La présence de fissuration de solidification dépend des paramètres de soudage et de la géométrie de l’éprouvette. Ils mettent en évidence qu’une largeur d’éprouvette plus importante réduit la probabilité d’apparition du défaut et qu’une forte intensité de soudage l’augmente. La vitesse de soudage a également une influence : son augmentation favorise la fissuration.

Cependant quelques doutes subsistent sur une éventuelle perturbation du bain lors de la chute du ligament. Cette chute n’est pas observée systématiquement, ce qui a généralement pour conséquence l’absence de fissure dans l’éprouvette. En supposant que le bain est parfaitement débouchant et que l’éprouvette reste plane, cet essai offre la possibilité d’effectuer des modélisations bidimensionnelles simples, pouvant ainsi rapidement conduire à un critère de fissuration via un calcul thermomécanique.

I.5.2.5 Essai CPT

L’essai CPT (« Circular Patch Test ») consiste à faire une soudure circulaire entre deux pièces bridées : un disque (ou « inner piece ») au sein d’une plaque (« outer piece ») présentant un trou de la forme du disque (Figure 37).

Figure 37 : (a) Schéma d’un essai CPT [83] ; (b) fissures de solidification et de liquation Au cours du refroidissement du cordon, le retrait de solidification et la dilatation thermique génèrent d’importantes contraintes en traction au niveau de la soudure.
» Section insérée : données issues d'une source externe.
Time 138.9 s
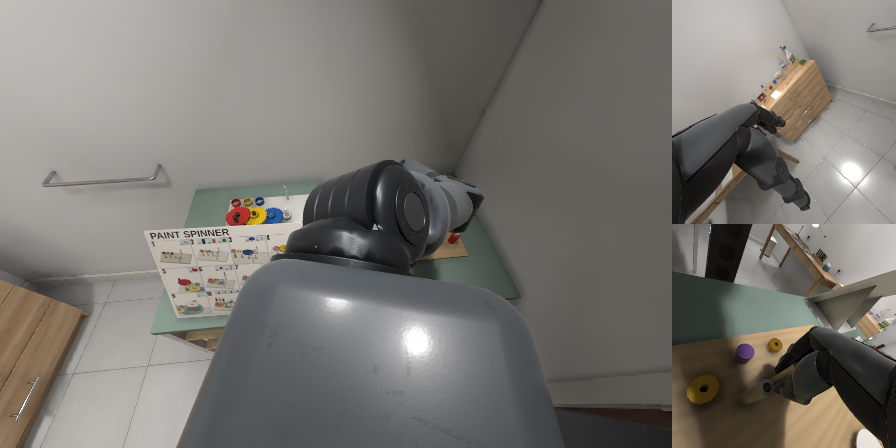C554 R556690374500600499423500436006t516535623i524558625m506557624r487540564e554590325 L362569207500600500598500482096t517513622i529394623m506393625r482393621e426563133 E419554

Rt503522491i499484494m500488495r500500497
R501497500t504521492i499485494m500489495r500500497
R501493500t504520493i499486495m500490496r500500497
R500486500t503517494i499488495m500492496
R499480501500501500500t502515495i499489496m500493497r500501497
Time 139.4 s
En effet, les deux

entraîner l’apparition de FAC de solidification voire parfois de liquation (Figure 37 (b)). Les dimensions des éprouvettes varient grandement selon les auteurs. Teng et al. [84]ont utilisé des « circular patchs » de 300 à 600 mm de diamètre pour 5 mm d’épaisseur alors que les travaux de Huang et al. [83] ont été effectués avec des disques de seulement quelques dizaines de millimètres de diamètre et 3.2 mm d’épaisseur. Il ressort de ces études que les conditions de bridages varient avec le diamètre du disque central. Plus celui-ci est faible, plus le bridage est important et les contraintes élevées et donc le défaut susceptible d’apparaître. Plus récemment, David et al. [85] ont développé cet essai pour l’adapter aux tôles fines. Ils proposent de partir d’un seul et unique disque fin qui serait bridé en son centre et sur ses bords (Figure 38). L’idée est d’effectuer deux cordons de soudure concentriques de diamètres différents, puis de retourner le disque, le brider de nouveau et effectuer les mêmes soudures sur l’autre face. La susceptibilité du matériau à fissurer est évaluée par l’étape à laquelle apparaît la fissure. Il est possible que le matériau étudié ne fissure pas du tout.

Les résultats obtenus pour ce nouvel essai sont qualitatifs et permettent de classer différents alliages suivant leur sensibilité à la FAC. La procédure est cependant relativement complexe à mettre en œuvre et peu compatible avec une étude visant l’établissement d’un critère de fissuration.